An Effective Continuum Model for the Liquid-To-Gas Phase Change in a Porous Medium Driven by Solute Diffusion: I. Constant Pressure Decline Hates

Abstract

Abstract We derive an effective continuum model to describe the nucleation and subsequent growth of a gas phase from a supersaturated, slightly compressible binary liquid in a porous medium, driven by solute diffusion. The evolution of the gas results either from the reduction of the system pressure at a constant rate. The model addresses two stages before the onset of bulk gas flow, nucleation and gas phase growth. We assume negligible gradients due to gravity or viscous forces, thus the critical gas saturation, which signals the onset of bulk gas flow, is only a function of the nucleation fraction.

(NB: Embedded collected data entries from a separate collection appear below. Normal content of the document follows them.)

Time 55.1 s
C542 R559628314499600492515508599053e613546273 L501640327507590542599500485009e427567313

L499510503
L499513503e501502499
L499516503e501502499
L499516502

We show that the important quantities characterizing the process, such as the fraction of pores that host activated sites, the deviation from thermodynamic equilibrium, the maximum supersaturation in the system and the critical gas saturation depend crucially on the nucleation characteristics of the medium. We use heterogeneous nucleation models primarily in the form of pre-existing gas, trapped in hydrophobic cavities, but also in terms of a rate-dependent nucleation, to investigate in detail the nucleation behavior. Using scaling analysis and a simpler analytical model we show that the relevant quantities during nucleation can be expressed in terms of a simple combination of dimensionless parameters, which include rate effects, for either type of nucleation model. The theory predicts that the maximum supersaturation in the system is a weakly increasing function of rate, which in the region of typical experimental parameters, can be approximated as a power law with a small exponent. This function depends sensitively on the probability density function of the nucleation cavity sizes. It also predicts that the final nucleation fraction, thus the critical gas saturation, is a power law of the decline rate. The theoretical exponents are shown to be in good agreement with experimental data. The subsequent evolution of the gas phase and the approach to the critical gas saturation is also described.